Market liberalisation will drive growth for China's mutual funds, says Fitch Ratings

The size and growth of the mutual fund sector in China, combined with recent market liberalisation steps, will lead to more investment managers applying for onshore fund-management licenses, according to Fitch Ratings.

China is now the fifth-largest mutual fund market worldwide, and one of the fastest-growing. Its open-end mutual fund assets were CNY15 trillion (USD2.2 trillion) as of end-June 2020, although it remains far behind the US's USD22 trillion in mutual fund assets.

Over the three years to end-1Q20, China's mutual fund assets grew by almost 70 per cent, while global mutual fund assets increasing by just 12 per cent, according to ICI Global data.

China's mutual fund industry growth during the coronavirus pandemic is also notable, as assets grew by 11 per cent in 1Q20 - global mutual fund assets decreased by 13 per cent in the same period.

Money market funds (MMFs) have been a major part of China's mutual fund growth.

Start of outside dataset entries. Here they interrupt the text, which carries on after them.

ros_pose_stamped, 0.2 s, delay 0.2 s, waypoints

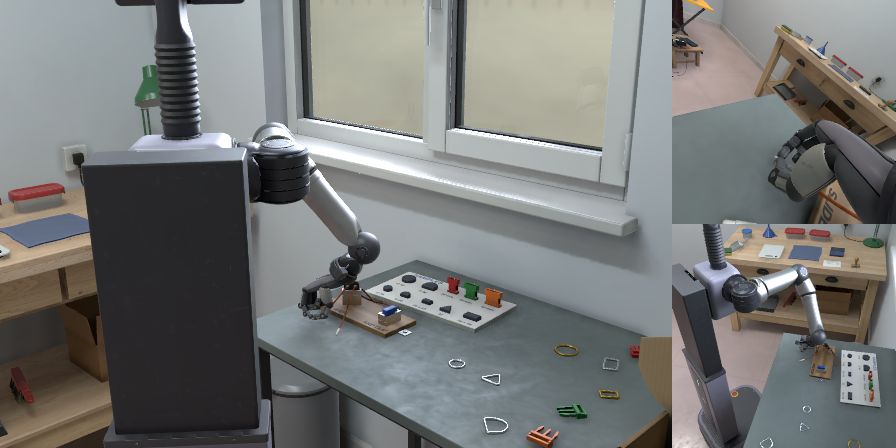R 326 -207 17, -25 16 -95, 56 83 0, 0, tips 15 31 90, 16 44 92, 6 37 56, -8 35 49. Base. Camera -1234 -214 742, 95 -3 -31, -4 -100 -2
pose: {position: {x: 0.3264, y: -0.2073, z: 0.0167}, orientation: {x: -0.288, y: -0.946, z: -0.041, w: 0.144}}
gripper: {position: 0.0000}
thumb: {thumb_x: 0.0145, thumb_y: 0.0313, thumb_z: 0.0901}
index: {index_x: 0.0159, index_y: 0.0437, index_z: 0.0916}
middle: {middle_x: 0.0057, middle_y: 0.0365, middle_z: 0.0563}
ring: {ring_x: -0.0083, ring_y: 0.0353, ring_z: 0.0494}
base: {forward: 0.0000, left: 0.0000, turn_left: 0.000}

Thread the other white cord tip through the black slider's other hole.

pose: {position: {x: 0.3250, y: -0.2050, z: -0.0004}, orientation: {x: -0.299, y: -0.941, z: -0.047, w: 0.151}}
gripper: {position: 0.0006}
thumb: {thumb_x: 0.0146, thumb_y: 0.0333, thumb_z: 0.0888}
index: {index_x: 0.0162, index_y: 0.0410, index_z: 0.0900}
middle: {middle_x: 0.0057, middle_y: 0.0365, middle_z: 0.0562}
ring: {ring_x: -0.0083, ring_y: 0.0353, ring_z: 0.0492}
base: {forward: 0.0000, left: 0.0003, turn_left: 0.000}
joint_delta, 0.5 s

The largest fund type in China, MMFs account for around half of Chinese mutual fund assets. China was the second-largest MMF market in the world at end June-2020, with assets under management of CNY7.6 trillion (USD1.2 trillion), compared with assets of USD4.4 trillion in the US. The US, however, has a much lower share of fund assets in MMFs, at around 20 per cent of the total.

MMFs tend to be less affected by market movements in periods of market stress than, for example, equity funds, and can even have inflows in such periods as a result of heightened risk aversion. As a result, the high allocation of funds to MMFs in China, compared with other markets, supported the high overall retention of fund assets in China in the first quarter of 2020.

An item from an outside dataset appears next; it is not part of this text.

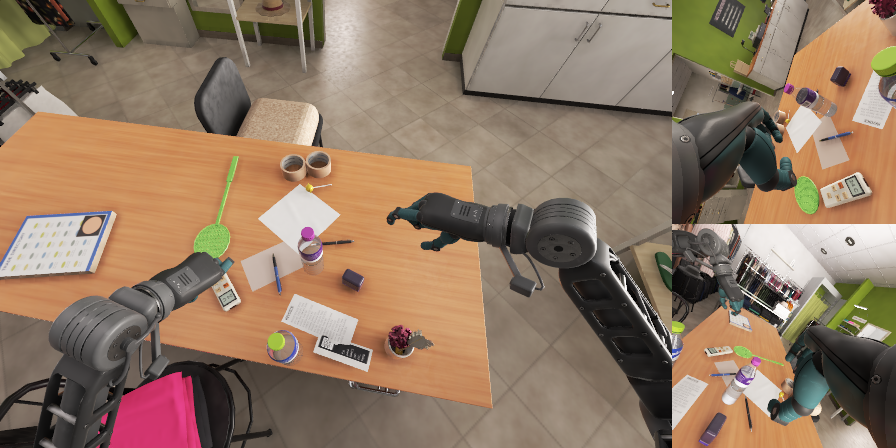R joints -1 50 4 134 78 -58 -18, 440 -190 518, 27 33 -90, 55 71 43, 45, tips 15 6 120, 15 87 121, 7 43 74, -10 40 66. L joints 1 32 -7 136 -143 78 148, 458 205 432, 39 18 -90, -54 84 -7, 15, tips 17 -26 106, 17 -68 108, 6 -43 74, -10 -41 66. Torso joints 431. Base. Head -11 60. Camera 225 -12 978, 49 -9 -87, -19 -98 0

The largest MMF in China, Yu'e Bao, has grown very rapidly, driving growth of the overall sector. Yu'e Bao had assets under management of CNY1.2 trillion (USD173 billion) at end-June 2020, making it one of the 10 largest MMFs worldwide - the other nine are US funds investing in government debt. Yu'e Bao's growth has been driven by its distribution channel – it functions almost like a cash utility, through the Alipay online payment platform.

The strong electronic distribution channel in China is different to other markets, where direct or intermediated distribution tends to dominate fund distribution. Recently regulatory intervention has resulted in a dispersion of Yu'e Bao's assets to other MMFs on the Yu'e Bao platform, resulting in the fund losing its place as the world's largest MMF - a position occupied by a Goldman Sachs US government fund as of June 2020.

Institutional investors and retail investors have driven Chinese mutual fund growth in almost equal shares in recent years. Institutional investors account for the majority of assets in bond funds, while retail investors tend to be more yield-driven and account for the majority of equity and balanced fund assets. Despite the yield focus, two thirds of MMF investors were retail investors as of end-2019. The recent market strength in the Chinese 'A' share market - renminbi-denominated shares trading on the Shanghai or Shenzen stock exchanges - could be a risk to MMFs, potentially leading to outflows as yield-hungry retail investors withdraw money from MMFs to invest in equities.

Overall, Fitch expects the combination of increasing household wealth and an ageing population to drive sustained longer-term growth in Chinese mutual fund assets. The penetration rate of mutual fund holdings as a share of savings is fairly low in China. This presents both a challenge and an opportunity to investment managers: the challenge being getting retail investors to accept third-person investment management, and the opportunity being the potential for material asset growth.

International investment managers' ability to access the Chinese domestic market has been limited. In terms of asset raising, these managers could enter only into joint ventures with domestic entities. However, the 51 per cent cap on foreign ownership of investment firms was removed in April 2020. Since then, three international investment managers have applied for onshore licenses, while a fourth was in the process of buying out its joint venture partner.

While no full licenses have yet been granted, the application case of one investment manager, BlackRock, was accepted on 31 July 2020, bringing BlackRock a step closer to being granted a full license. Among China's 128 mutual-fund houses, 44 were joint ventures as of end-1Q20, and these accounted for 54 per cent of total mutual-fund assets.

Fitch believes this development is highly significant for the presence of international investment managers in China, and that other international investment managers will probably file license applications to enable them to have further access to the Chinese mutual fund market.